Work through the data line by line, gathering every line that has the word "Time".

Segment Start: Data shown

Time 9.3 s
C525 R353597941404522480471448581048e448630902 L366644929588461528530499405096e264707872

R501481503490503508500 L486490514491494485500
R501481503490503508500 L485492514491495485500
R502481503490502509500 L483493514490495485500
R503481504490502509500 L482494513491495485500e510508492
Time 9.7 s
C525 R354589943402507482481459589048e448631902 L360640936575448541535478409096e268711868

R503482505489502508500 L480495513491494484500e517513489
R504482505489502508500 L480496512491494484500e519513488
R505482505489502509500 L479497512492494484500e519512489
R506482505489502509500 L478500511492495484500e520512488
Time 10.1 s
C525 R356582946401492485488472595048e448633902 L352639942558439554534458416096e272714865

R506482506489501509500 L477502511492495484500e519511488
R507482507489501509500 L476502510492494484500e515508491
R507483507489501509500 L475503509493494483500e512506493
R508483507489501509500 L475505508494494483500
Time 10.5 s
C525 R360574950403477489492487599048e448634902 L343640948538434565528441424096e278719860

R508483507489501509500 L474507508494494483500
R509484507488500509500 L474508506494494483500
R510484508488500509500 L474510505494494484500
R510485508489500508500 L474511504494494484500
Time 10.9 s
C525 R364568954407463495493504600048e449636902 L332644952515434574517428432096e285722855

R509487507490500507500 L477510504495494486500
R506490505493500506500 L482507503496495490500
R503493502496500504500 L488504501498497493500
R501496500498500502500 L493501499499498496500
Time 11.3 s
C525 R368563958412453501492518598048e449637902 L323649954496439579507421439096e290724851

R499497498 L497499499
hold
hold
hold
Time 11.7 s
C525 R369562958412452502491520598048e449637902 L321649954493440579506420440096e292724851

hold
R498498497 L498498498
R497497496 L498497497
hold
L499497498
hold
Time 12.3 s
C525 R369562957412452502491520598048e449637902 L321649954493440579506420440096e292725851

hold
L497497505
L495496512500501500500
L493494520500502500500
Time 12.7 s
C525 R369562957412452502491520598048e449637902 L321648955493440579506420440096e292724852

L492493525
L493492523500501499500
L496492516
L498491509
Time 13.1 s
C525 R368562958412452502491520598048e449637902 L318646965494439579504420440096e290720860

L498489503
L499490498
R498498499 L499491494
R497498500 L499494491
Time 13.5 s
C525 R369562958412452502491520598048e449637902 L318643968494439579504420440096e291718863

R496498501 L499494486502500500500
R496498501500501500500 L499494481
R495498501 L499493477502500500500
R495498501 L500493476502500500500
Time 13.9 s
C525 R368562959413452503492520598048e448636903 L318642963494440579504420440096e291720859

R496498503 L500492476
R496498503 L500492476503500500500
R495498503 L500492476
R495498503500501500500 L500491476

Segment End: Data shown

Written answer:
Time 9.3 s
Time 9.7 s
Time 10.1 s
Time 10.5 s
Time 10.9 s
Time 11.3 s
Time 11.7 s
Time 12.3 s
Time 12.7 s
Time 13.1 s
Time 13.5 s
Time 13.9 s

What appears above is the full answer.